In the same spirit, he said he has told potential investors not to be overly worried about tax incentives or support schemes, since there are many schemes that may be too complex to grasp.

“So I told them, ‘don’t worry, you just come to us’. If… your needs are justified, we will find a scheme to suit you. (If) we do not have a scheme, we will design a scheme to suit you,” he said.

This is how Singapore is “pro-business”, he said, adding: “We want to lean forward to support the businesses to make sure that your businesses are successful in Singapore.”

At the same time, he encouraged businesses to look at the region beyond Singapore, saying: “Our proposition is that Singapore is a gateway to the Asia-Pacific region, particularly Asean.”
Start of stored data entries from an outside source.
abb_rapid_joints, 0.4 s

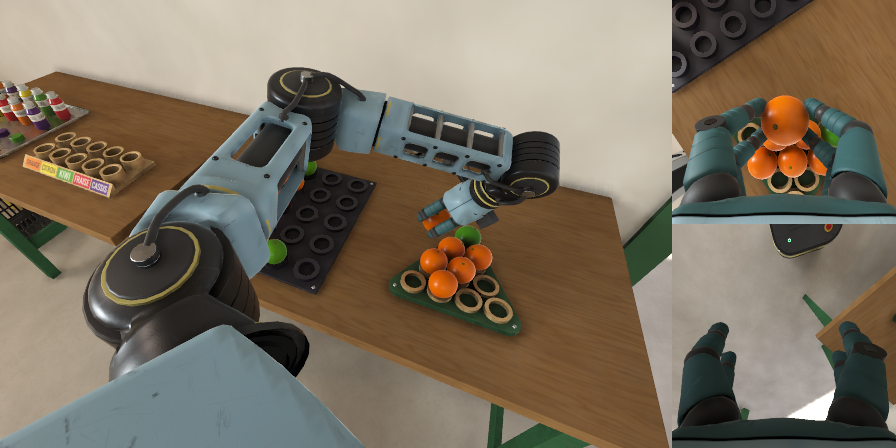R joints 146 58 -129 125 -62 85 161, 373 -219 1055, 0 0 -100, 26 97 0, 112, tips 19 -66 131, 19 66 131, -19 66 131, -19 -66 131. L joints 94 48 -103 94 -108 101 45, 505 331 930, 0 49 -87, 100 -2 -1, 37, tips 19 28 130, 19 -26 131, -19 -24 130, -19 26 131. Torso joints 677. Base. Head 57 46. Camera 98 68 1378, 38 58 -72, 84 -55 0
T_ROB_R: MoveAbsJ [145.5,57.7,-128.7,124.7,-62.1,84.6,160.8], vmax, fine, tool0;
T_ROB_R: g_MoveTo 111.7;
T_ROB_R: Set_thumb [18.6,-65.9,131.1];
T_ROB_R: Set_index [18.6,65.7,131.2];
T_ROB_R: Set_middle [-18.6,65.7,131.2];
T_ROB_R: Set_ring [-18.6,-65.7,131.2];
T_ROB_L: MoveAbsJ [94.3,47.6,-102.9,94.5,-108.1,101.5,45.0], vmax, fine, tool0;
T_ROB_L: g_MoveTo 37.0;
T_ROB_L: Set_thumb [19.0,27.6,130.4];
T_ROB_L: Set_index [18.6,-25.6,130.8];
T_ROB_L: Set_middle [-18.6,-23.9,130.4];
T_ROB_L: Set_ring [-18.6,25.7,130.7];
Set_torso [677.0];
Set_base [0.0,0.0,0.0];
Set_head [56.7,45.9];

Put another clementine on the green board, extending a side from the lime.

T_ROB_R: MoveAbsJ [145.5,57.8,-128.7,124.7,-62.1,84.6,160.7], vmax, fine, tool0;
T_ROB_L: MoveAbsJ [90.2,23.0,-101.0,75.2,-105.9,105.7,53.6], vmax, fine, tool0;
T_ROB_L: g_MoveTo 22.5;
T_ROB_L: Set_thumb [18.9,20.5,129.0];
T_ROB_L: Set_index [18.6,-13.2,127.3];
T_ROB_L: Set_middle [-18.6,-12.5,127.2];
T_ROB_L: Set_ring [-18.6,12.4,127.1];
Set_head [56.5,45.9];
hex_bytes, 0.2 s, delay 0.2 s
But given Singapore’s limited land and limited manpower, Gan conceded, in response to a question, that the country cannot be a cheap place in which to operate.

“Despite the high level of cost that Singapore is seeing today, we want to mitigate the cost, by offering you a very efficient government system, a very transparent regulatory system and a very established and enhanced infrastructure that will allow your business to operate smoothly, successfully, that no other countries can equal,” he said.

He added: “So despite the costs, it will make your investment in Singapore worthwhile.”

Singapore’s attributes also make it a suitable location for family offices, particularly given the investment opportunities in the region, as well as its connectivity, Gan said, responding to another question.

He added that family offices, as well as multinationals, are often looking for an entire ecosystem.

“We are already a financial centre, and we have very high standard legal services,” he said. “For family offices, they are all looking for high-quality services, consistency, transparency, so that they are quite confident that the money that they’re putting in Singapore will be safe, and the convenience and investing out of Singapore.”